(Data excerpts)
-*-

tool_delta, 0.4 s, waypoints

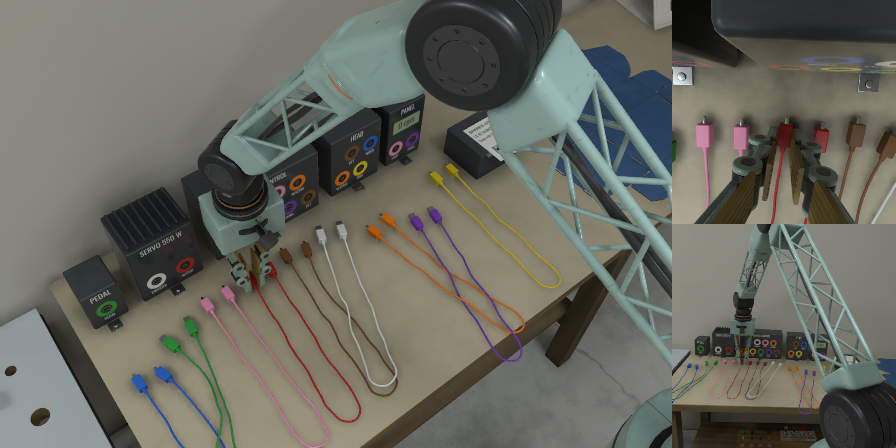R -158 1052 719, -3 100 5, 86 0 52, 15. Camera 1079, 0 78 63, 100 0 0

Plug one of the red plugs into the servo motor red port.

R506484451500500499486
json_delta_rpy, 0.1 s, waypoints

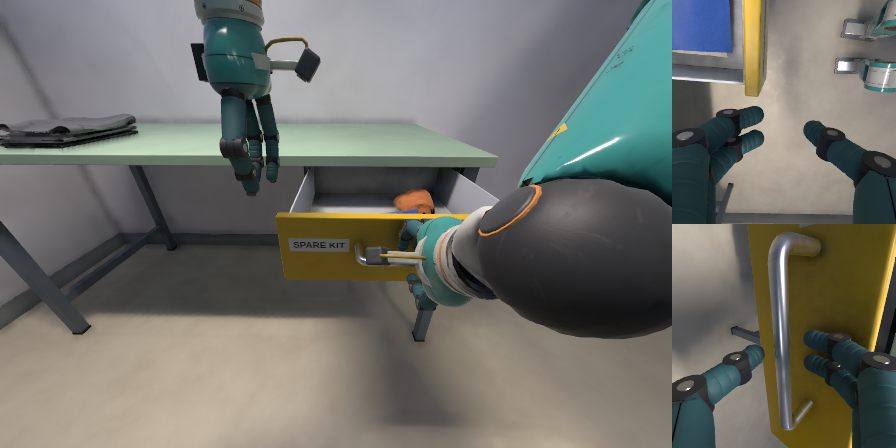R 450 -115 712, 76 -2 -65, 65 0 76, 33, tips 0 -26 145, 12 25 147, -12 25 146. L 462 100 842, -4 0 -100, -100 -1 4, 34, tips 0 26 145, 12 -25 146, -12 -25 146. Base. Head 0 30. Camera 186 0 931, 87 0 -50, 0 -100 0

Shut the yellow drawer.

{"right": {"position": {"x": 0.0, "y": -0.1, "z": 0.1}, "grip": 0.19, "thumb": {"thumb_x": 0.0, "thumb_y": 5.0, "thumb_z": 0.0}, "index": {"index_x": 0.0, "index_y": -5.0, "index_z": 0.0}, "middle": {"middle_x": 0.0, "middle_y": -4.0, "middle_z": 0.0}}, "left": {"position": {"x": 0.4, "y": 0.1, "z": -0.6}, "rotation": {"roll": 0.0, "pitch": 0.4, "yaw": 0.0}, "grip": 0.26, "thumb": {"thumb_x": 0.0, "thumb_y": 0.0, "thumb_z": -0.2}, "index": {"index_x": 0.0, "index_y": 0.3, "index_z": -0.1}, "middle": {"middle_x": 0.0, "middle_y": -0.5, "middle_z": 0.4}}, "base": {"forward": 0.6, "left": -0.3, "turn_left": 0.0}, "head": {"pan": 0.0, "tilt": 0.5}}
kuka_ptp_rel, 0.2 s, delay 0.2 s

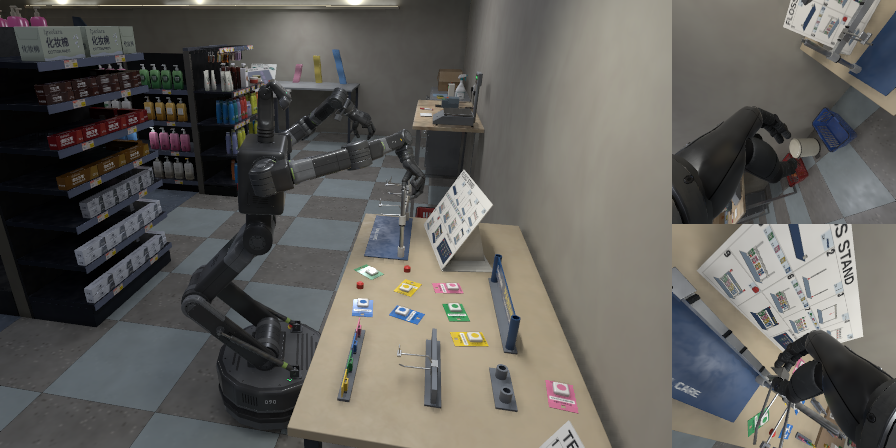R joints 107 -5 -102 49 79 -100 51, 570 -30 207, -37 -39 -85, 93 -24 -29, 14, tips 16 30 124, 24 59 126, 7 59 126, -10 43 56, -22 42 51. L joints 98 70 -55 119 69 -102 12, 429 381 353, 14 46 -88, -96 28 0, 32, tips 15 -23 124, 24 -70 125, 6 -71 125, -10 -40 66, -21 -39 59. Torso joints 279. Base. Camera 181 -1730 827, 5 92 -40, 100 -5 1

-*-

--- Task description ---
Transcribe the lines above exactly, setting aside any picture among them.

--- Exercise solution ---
tool_delta, 0.4 s, waypoints

R -158 1052 719, -3 100 5, 86 0 52, 15. Camera 1079, 0 78 63, 100 0 0

Plug one of the red plugs into the servo motor red port.

R506484451500500499486
json_delta_rpy, 0.1 s, waypoints

R 450 -115 712, 76 -2 -65, 65 0 76, 33, tips 0 -26 145, 12 25 147, -12 25 146. L 462 100 842, -4 0 -100, -100 -1 4, 34, tips 0 26 145, 12 -25 146, -12 -25 146. Base. Head 0 30. Camera 186 0 931, 87 0 -50, 0 -100 0

Shut the yellow drawer.

{"right": {"position": {"x": 0.0, "y": -0.1, "z": 0.1}, "grip": 0.19, "thumb": {"thumb_x": 0.0, "thumb_y": 5.0, "thumb_z": 0.0}, "index": {"index_x": 0.0, "index_y": -5.0, "index_z": 0.0}, "middle": {"middle_x": 0.0, "middle_y": -4.0, "middle_z": 0.0}}, "left": {"position": {"x": 0.4, "y": 0.1, "z": -0.6}, "rotation": {"roll": 0.0, "pitch": 0.4, "yaw": 0.0}, "grip": 0.26, "thumb": {"thumb_x": 0.0, "thumb_y": 0.0, "thumb_z": -0.2}, "index": {"index_x": 0.0, "index_y": 0.3, "index_z": -0.1}, "middle": {"middle_x": 0.0, "middle_y": -0.5, "middle_z": 0.4}}, "base": {"forward": 0.6, "left": -0.3, "turn_left": 0.0}, "head": {"pan": 0.0, "tilt": 0.5}}
kuka_ptp_rel, 0.2 s, delay 0.2 s

R joints 107 -5 -102 49 79 -100 51, 570 -30 207, -37 -39 -85, 93 -24 -29, 14, tips 16 30 124, 24 59 126, 7 59 126, -10 43 56, -22 42 51. L joints 98 70 -55 119 69 -102 12, 429 381 353, 14 46 -88, -96 28 0, 32, tips 15 -23 124, 24 -70 125, 6 -71 125, -10 -40 66, -21 -39 59. Torso joints 279. Base. Camera 181 -1730 827, 5 92 -40, 100 -5 1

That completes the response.